From a UGC perspective, site administrators can force structure by requiring every site contribution to have a parent category, or descriptive tags. The problem is that the more obstacles you put in place before content can be submitted, the less participation you are going to get.

The third approach to user generated data is the traditional approach to the Semantic Web. As Alex Iskold notes in ReadWriteWeb:

The core idea is to create the meta data describing the data, which will enable computers to process the meaning of things. Once computers are equipped with semantics, they will be capable of solving complex semantical optimization problems. For example, as John Markoff describes in his article, a computer will be able to instantly return relevant search results if you tell it to find a vacation on a 3K budget.

In order for computers to be able to solve problems like this one, the information on the web needs to be annotated with descriptions and relationships. Basic examples of semantics consist of categorizing an object and its attributes. For example, books fall into a Books category where each object has attributes such as the author, the number of pages and the publication date.

Ideally, each web site creator would usa an agreed format to mark up the meaning of each statement made on the page, in a similar way that they mark up the presentation of each element of a webpage in HTML. In a subsequent article, Iskold also notes some of the challenges with a bottom up approach to building the Semantic web which can be summarized at a high level as “it’s too complicated” and “no one wants to do the work”.

The fourth approach to user generated structure is to build a central authority of meaning. Metaweb appears to be trying to do this with Freebase, a sort of “Wikipedia for structured data” which describes itself as follows:

Freebase is an open database of the world’s information. It’s built by the community and for the community – free for anyone to query, contribute to, build applications on top of, or integrate into their websites.

Already, Freebase covers millions of topics in hundreds of categories. Drawing from large open data sets like Wikipedia, MusicBrainz, and the SEC archives, it contains structured information on many popular topics, including movies, music, people and locations – all reconciled and freely available via an open API. This information is supplemented by the efforts of a passionate global community of users who are working together to add structured information on everything from philosophy to European railway stations to the chemical properties of common food ingredients.

By structuring the world’s data in this manner, the Freebase community is creating a global resource that will one day allow people and machines everywhere to access information far more easily and quickly than they can today.

My friend Thomas Layton recently took the CEO job at Metaweb.

There are clearly both advantages and disadvantages with a single authoritative source of user generated structured data; and criticisms similar to those leveled at Wikipedia (potential for systemic bias, false information, vandalism and lack of accountability could cause some data to be unreliable) could be leveled at Freebase.

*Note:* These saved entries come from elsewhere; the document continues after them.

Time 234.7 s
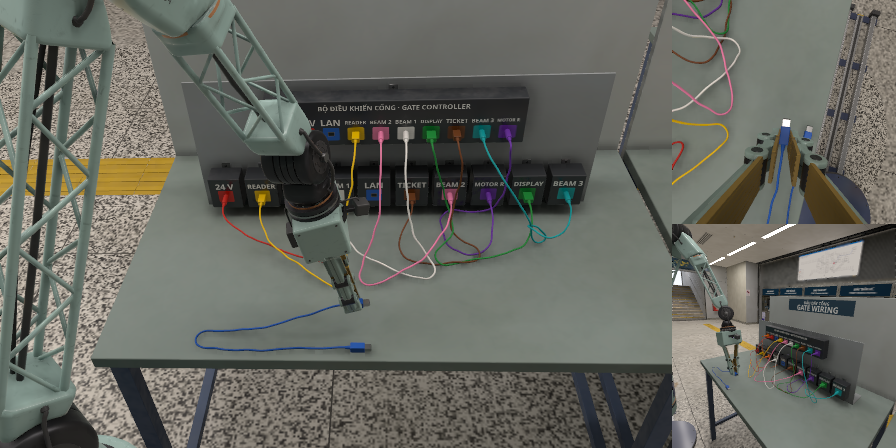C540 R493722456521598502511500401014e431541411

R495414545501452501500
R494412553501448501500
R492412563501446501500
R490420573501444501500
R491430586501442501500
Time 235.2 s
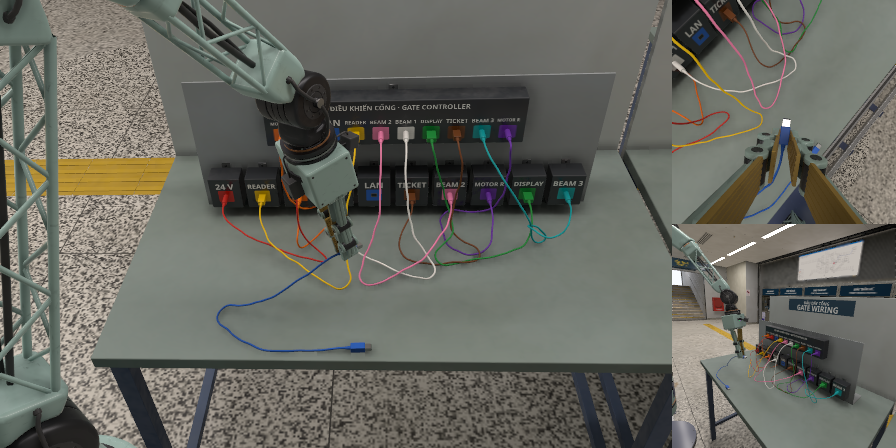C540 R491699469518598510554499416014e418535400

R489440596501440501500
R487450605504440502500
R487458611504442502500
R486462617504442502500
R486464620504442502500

Wikipedia has combated these problems largely successfully through a robust community of Wikipedians – it isn’t clear if Freebase has yet developed a similar protective community.

Conclusion

All four of these approaches offer the opportunity to substantially improve the usefulness of user generated content, and data in general, by adding elements of structure. They are without doubt a meaningful improvement. However, I’m not sure that any of these will offer a universal solution. They all suffer from the same problem that user generated anything suffers from – inertia.

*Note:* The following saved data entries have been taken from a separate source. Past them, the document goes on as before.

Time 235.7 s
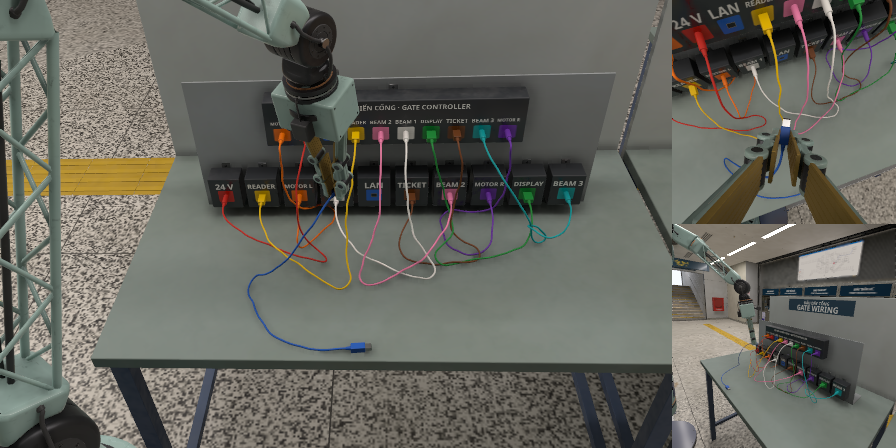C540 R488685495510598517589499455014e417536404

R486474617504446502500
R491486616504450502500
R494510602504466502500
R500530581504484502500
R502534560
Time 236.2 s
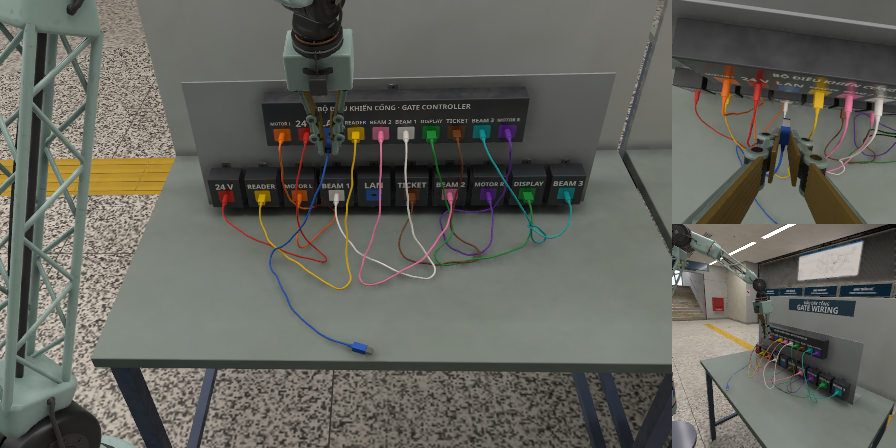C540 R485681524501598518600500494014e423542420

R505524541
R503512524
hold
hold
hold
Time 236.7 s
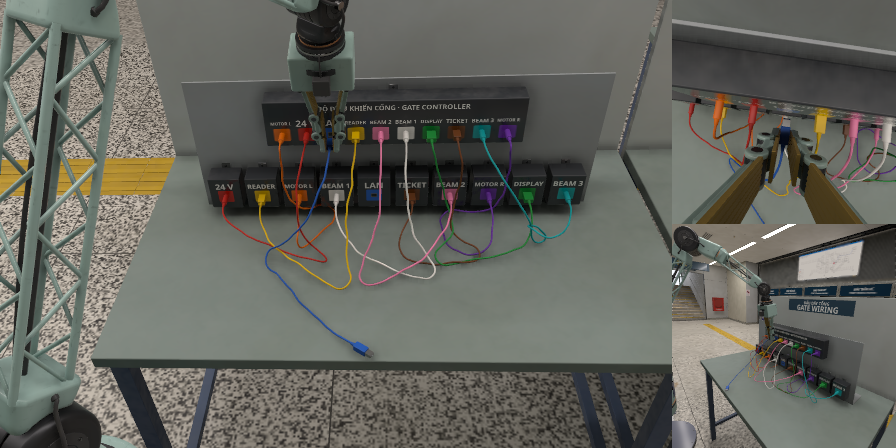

A body at rest needs some external force to put it into motion. Similar, a user needs some motivation to contribute structure. Some people do it out of altruism, others to earn the respect of a community, others for recognition, and yet others for personal gain. Unless these motivations are well understood and either designed into the system, or adjusted for, there is risk that the user generated structure could be either sparse, or unreliable.

I would love to hear reader’s thoughts on these four models of user generated structure, and on other models of user generated structure.

I’ll talk about other ways to generate structure in subsequent posts. [Update: thoughts on inferring structure from domain knowledge now up.]

Update: Comments well worth reading, as well as the follow up guest post

  • http://www.mkbergman.com Mike Bergman

    I share your enthusiasm for the structured Web (http://www.mkbergman.com/?cat=23) and applaud your recent posts to bring it greater attention. I also think it is helpful to describe the four approaches to ‘user generated structure.’

    But I question whether UGS is really in the same mold as user-generated content or even user-generated data. Besides making for an ugly acronym, UGS (“ughs”) will never be of interest or of value to users in the same way that content is. Face it, alone, structure is simply not sexy nor identifiable to a given user.

    The real approach — the fifth approach — is to mine the value of the massive amounts of structured data (granted, mostly semi-structured data) that already exists. And much of that structure is from Web 1.0 sites, as well.

    Structure is the root crossing the trail that we stumble over at night while gazing up at the stars. It is here, right now, and is in our metadata, our tables, our HTML, our tags, our content, our DOMs and our links. While user-generated structure is welcomed, and we will see rapid growth in linked structured data from publishers as has occurred from the Linked Open Data movement in the past few months, the trick is to figure out how to gain value from the structure already at hand.

    The fifth way, then, will not be users generating anything special for structure at all. It will be background tools and extractors that grab the valuable structure already locked in our documents to connect with the linked data value growing daily across the Web.

    Methinks the issue is not generating structure, but freeing and linking what already exists.

  • Nik

    Jeremy,

    Great job trying to figure this out.

    I think the anything “user generated” has to necessarily also has to necessarily mean “non-coordinated”. The whole confusion is because there are a bunch of folks acting independently that moves away from structure (i.e. the old taxonomy or library index approaches) and towards confusion (or conversely better outcomes i.e. wisdom of the crowds). A Godfather movie could imply Marlon Brando or Oscar movie or Both. Every user actning independently leads to confusion about labelling and the rest of the community COULD be worse off.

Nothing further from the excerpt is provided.